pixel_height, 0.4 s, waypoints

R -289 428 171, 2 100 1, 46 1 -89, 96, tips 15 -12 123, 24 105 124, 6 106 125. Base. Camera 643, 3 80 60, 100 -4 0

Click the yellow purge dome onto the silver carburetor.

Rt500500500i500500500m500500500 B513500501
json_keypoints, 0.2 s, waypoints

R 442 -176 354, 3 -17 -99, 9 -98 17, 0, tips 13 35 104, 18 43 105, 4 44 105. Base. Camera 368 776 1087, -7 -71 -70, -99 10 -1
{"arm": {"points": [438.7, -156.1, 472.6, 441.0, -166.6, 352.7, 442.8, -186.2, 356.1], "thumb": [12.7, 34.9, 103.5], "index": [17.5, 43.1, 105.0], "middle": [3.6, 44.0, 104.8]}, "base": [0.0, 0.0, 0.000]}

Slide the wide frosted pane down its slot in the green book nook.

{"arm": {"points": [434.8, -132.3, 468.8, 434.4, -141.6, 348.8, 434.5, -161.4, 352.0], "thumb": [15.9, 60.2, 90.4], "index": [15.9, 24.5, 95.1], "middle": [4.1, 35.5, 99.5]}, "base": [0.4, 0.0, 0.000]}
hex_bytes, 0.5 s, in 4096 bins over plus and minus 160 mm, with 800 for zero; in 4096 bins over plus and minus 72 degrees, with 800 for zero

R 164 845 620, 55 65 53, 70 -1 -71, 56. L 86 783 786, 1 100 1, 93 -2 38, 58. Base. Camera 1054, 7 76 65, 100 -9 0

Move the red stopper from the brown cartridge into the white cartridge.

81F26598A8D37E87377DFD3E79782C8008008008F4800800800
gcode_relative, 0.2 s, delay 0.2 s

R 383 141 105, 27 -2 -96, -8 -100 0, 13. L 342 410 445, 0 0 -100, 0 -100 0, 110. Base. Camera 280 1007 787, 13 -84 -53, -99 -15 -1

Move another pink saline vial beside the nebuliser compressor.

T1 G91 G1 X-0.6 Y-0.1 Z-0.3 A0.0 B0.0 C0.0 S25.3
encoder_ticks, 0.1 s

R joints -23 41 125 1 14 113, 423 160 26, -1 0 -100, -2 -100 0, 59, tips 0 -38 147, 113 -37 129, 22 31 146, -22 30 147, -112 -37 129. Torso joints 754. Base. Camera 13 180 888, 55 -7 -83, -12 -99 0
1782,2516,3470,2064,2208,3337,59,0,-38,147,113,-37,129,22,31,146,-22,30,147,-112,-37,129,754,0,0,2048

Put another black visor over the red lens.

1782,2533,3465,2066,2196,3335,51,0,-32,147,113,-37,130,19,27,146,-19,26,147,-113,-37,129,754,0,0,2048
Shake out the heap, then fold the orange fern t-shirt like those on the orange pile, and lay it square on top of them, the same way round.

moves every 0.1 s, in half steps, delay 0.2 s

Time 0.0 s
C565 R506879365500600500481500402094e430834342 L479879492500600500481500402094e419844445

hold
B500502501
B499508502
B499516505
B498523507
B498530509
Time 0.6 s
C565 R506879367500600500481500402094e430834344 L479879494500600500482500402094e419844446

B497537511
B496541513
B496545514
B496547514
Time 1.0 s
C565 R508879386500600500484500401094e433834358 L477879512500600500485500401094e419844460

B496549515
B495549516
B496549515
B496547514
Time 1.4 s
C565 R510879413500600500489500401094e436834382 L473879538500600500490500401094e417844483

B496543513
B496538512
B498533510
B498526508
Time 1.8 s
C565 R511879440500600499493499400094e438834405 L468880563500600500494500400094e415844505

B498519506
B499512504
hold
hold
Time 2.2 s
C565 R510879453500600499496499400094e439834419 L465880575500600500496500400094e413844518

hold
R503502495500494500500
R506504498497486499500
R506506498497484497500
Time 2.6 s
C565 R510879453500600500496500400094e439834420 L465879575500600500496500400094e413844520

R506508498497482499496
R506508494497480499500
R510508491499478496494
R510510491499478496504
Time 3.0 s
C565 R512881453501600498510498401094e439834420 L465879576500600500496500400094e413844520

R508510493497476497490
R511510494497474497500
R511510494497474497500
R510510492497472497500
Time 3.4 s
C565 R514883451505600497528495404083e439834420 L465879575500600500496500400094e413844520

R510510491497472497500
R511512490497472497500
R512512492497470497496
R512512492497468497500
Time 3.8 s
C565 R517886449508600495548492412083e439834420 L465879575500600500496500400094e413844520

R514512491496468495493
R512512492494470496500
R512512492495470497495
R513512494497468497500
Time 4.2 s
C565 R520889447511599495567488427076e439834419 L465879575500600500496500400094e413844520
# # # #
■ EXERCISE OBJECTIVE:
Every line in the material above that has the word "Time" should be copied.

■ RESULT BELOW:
Time 0.0 s
Time 0.6 s
Time 1.0 s
Time 1.4 s
Time 1.8 s
Time 2.2 s
Time 2.6 s
Time 3.0 s
Time 3.4 s
Time 3.8 s
Time 4.2 s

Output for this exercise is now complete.